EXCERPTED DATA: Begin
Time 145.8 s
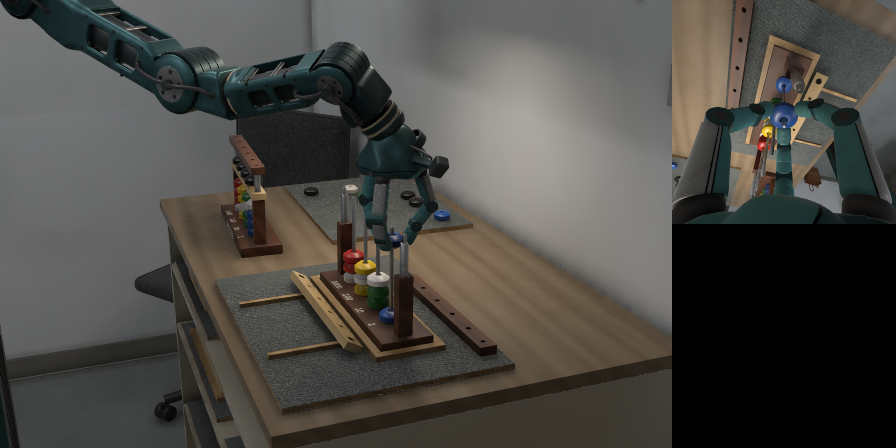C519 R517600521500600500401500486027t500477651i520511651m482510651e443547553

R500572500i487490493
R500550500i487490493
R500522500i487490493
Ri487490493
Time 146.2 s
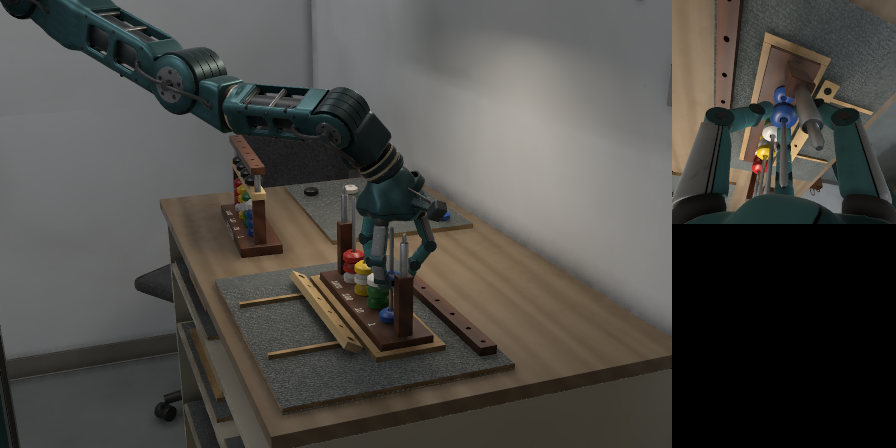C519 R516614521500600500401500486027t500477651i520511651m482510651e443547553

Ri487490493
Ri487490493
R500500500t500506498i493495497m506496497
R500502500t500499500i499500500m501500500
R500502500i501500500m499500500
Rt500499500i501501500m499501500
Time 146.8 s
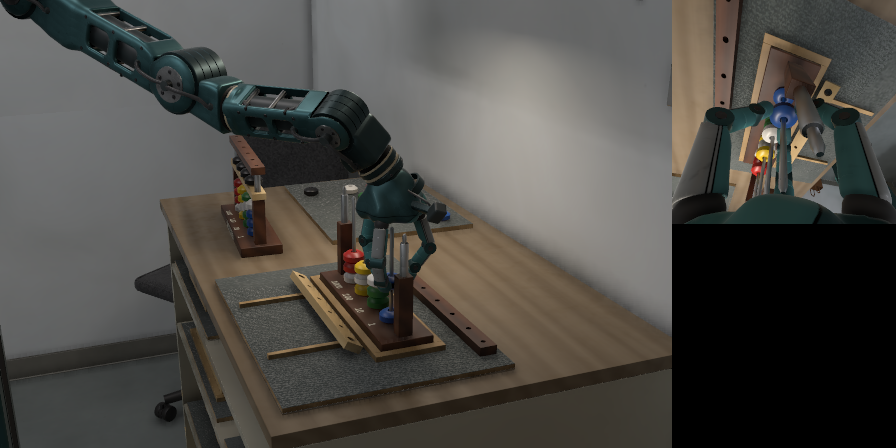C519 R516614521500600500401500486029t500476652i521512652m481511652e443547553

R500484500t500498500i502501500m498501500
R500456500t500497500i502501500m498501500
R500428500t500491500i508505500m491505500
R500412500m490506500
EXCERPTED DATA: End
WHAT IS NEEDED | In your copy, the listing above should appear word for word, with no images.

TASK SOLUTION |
Time 145.8 s
C519 R517600521500600500401500486027t500477651i520511651m482510651e443547553

R500572500i487490493
R500550500i487490493
R500522500i487490493
Ri487490493
Time 146.2 s
C519 R516614521500600500401500486027t500477651i520511651m482510651e443547553

Ri487490493
Ri487490493
R500500500t500506498i493495497m506496497
R500502500t500499500i499500500m501500500
R500502500i501500500m499500500
Rt500499500i501501500m499501500
Time 146.8 s
C519 R516614521500600500401500486029t500476652i521512652m481511652e443547553

R500484500t500498500i502501500m498501500
R500456500t500497500i502501500m498501500
R500428500t500491500i508505500m491505500
R500412500m490506500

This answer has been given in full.